For anyone seeking to conceal and launder the proceeds of crime, the role of an anonymous and untraceable legal entity is critical. These entities, typically found within offshore jurisdictions (such as the British Virgin Islands, Belize and Seychelles), provide little to no information on the individuals sitting behind them.

The role of such companies and their role within the world of financial crime was clearly demonstrated in the data leak of 2016, known within the media as the ‘Panama Papers’. This leak provided us with just a glimpse into the significant scale of the level of abuse of these anonymous companies.

Whilst many of these opaque companies are located in offshore jurisdictions across the globe, anonymous companies also exist right here within the UK.

This extract gives a sense why opaque corporate ownership is a license to steal, at least from the taxman. And before you assume the US is more buttoned down than the financial pirates of the UK, our Wild West offers the Wyoming Limited Liability Company, which can have anonymous owners.

Davis Polk explained what is at stake in the proposed rule. Note that the great unwashed public cannot get access to this registry information, only government officials and financial institutions. From Davis Polk:

The proposed rule is the second step in creating a national registry of beneficial ownership information and would govern access to and the protection of information in the registry.

On December 15, 2022, the Financial Crimes Enforcement Network (FinCEN) issued a Notice of Proposed Rulemaking that, when finalized, will establish the standards for financial institutions and government entities to access beneficial ownership information (BOI) reported to FinCEN (the Access Rule or the Proposed Rule).
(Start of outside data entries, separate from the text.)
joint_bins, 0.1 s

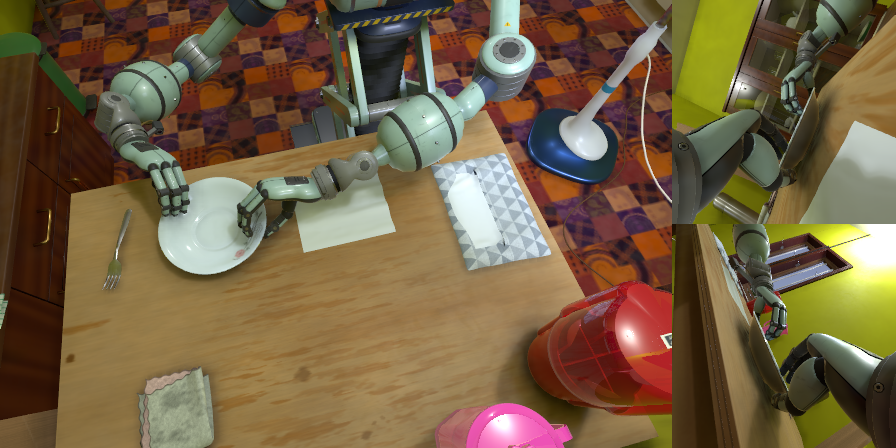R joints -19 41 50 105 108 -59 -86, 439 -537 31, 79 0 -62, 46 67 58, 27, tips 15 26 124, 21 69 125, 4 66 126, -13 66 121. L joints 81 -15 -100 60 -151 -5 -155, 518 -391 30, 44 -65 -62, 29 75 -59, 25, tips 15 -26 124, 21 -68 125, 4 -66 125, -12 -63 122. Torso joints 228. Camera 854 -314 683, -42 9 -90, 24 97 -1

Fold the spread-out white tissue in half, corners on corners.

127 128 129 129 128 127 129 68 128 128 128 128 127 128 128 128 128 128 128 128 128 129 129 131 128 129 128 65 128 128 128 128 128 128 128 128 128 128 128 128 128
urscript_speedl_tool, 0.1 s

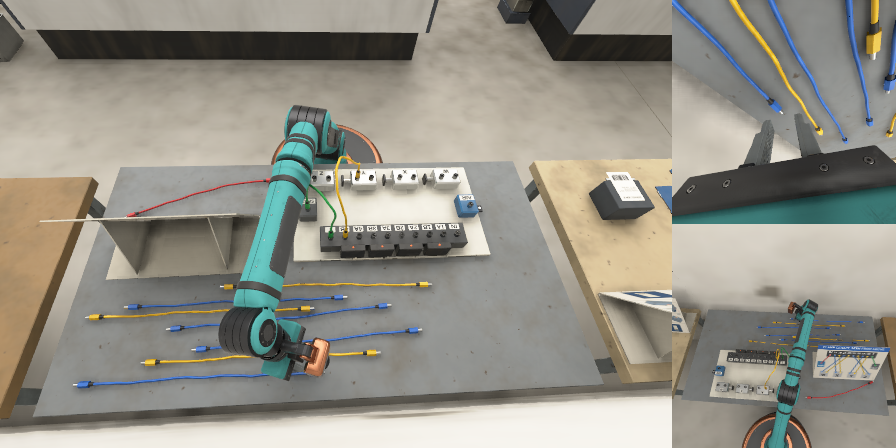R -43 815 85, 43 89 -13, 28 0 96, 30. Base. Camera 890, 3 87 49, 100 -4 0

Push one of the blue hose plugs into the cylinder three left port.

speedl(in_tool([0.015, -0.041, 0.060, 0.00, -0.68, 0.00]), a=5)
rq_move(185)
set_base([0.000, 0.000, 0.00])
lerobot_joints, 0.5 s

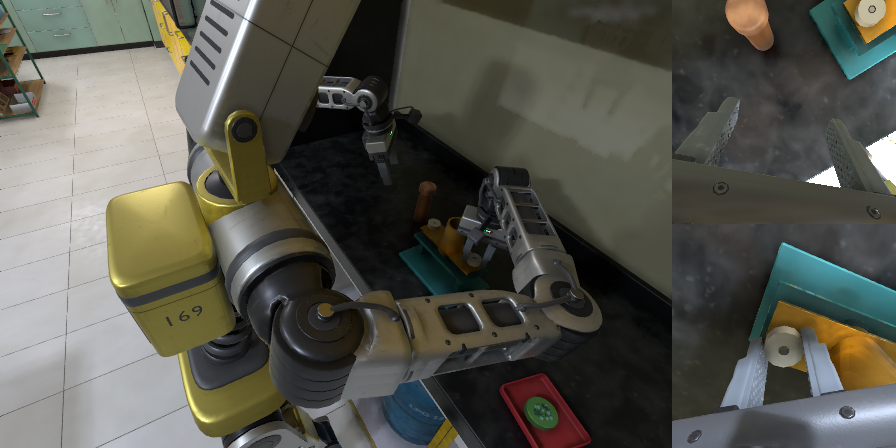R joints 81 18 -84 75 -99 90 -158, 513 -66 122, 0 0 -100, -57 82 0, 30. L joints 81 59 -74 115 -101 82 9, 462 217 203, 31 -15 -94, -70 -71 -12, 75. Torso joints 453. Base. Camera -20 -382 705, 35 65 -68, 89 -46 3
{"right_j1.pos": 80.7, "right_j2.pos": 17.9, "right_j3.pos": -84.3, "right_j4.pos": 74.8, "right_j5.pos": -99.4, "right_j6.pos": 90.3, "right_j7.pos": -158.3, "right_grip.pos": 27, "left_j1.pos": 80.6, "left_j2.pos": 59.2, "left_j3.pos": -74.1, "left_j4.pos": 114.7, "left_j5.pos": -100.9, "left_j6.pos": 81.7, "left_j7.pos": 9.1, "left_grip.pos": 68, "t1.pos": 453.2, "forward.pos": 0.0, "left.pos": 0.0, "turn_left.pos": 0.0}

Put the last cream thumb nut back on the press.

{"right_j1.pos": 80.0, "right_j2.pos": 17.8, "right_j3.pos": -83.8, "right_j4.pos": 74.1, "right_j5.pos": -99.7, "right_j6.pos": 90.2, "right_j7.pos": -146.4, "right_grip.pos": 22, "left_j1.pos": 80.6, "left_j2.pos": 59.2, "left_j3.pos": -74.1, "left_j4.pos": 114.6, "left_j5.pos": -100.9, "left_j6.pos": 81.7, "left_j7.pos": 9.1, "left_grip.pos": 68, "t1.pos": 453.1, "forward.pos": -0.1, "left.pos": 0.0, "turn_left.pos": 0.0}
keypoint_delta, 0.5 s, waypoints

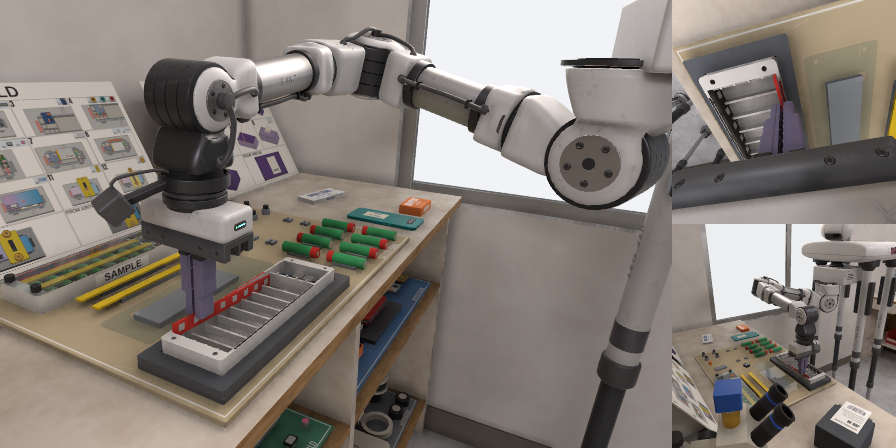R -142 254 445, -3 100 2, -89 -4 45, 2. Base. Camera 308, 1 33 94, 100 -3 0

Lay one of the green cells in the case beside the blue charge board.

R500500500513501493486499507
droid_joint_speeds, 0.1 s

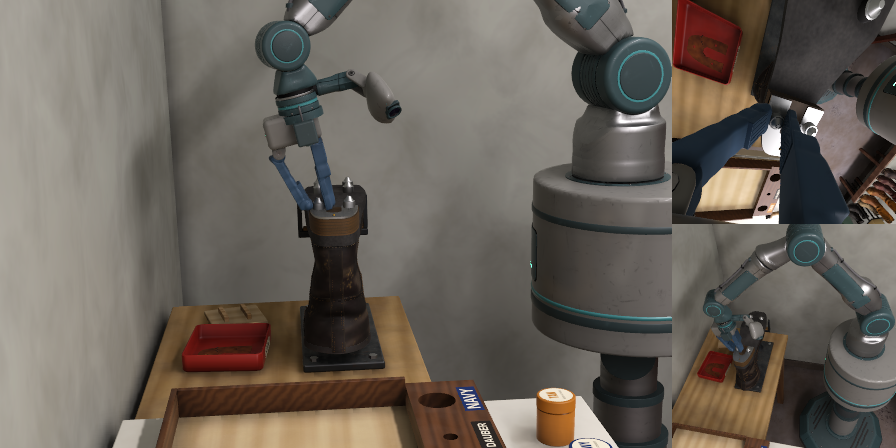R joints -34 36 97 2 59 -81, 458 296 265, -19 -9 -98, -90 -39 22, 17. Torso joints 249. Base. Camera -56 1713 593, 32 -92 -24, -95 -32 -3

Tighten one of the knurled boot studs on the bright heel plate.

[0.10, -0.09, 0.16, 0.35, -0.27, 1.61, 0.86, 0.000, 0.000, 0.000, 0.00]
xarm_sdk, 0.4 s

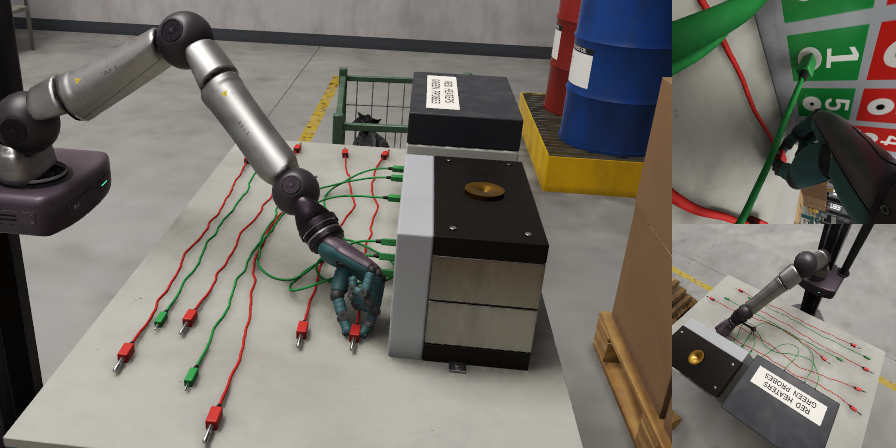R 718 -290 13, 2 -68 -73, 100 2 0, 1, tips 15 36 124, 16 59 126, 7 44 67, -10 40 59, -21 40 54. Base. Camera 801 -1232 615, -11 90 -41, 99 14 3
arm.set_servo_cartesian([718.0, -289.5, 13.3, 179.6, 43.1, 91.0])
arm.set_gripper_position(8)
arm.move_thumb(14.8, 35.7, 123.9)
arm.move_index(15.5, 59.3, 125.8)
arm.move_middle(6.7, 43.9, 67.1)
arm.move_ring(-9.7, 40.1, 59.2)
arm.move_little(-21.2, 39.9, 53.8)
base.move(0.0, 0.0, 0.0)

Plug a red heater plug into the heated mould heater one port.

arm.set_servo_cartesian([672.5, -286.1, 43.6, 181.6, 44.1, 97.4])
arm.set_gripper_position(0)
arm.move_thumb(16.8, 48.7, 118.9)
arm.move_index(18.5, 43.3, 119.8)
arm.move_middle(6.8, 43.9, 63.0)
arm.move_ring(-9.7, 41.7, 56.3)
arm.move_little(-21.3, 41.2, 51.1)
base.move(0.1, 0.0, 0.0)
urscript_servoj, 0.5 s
The Access Rule is the second of three rulemakings implementing the Corporate Transparency Act (CTA), a statute intended to enhance transparency in the ownership of corporate entities in the United States through the creation of a national registry of BOI (the Registry). As described in our recent client update, on September 30, 2022, FinCEN published the final Beneficial Ownership Information Reporting Rule (the BOI Reporting Rule), which will require certain legal entities to submit to FinCEN a report containing information related to the beneficial owner and company applicant information of the reporting company. The Access Rule will govern access to and safeguarding of BOI submitted to FinCEN pursuant to the BOI Reporting Rule. The third and final rulemaking will make conforming amendments to the beneficial ownership requirements of FinCEN’s existing Customer Due Diligence (CDD) Rule.1

Under the Access Rule, FinCEN will only permit certain government entities and financial institutions to access BOI, which include (1) Federal, State, local and Tribal officials for national security, law enforcement, and intelligence activities, as well as certain foreign law enforcement, judicial, and government entities; (2) Federal functional regulators acting in a supervisory capacity; (3) and financial institutions subject to the CDD Rule’s beneficial ownership requirements. The Access Rule also provides a detailed framework for ensuring that BOI is subject to cyber security controls, confidentiality protections, and oversight measures. Finally, the Access Rule also proposes amendments to the BOI Reporting Rule regarding the use of FinCEN identifiers.

While the Access Rule provides insight as to how FinCEN intends to administer the Registry, important questions and issues remain. For example, it is not clear the extent to which banks and other financial institutions are expected or required to use the Registry or may (or must) continue to rely on current CDD procedures. Moreover, the Access Rule only authorizes “covered financial institutions” to access BOI, meaning cryptocurrency companies and other entities registered as money service businesses (MSBs) will not have access to BOI despite the anti-money laundering (AML) and other illicit finance risks they face. Finally, FinCEN has stated that it continues to face resource constraints in developing and deploying the Registry, and there are many areas that will need additional investment.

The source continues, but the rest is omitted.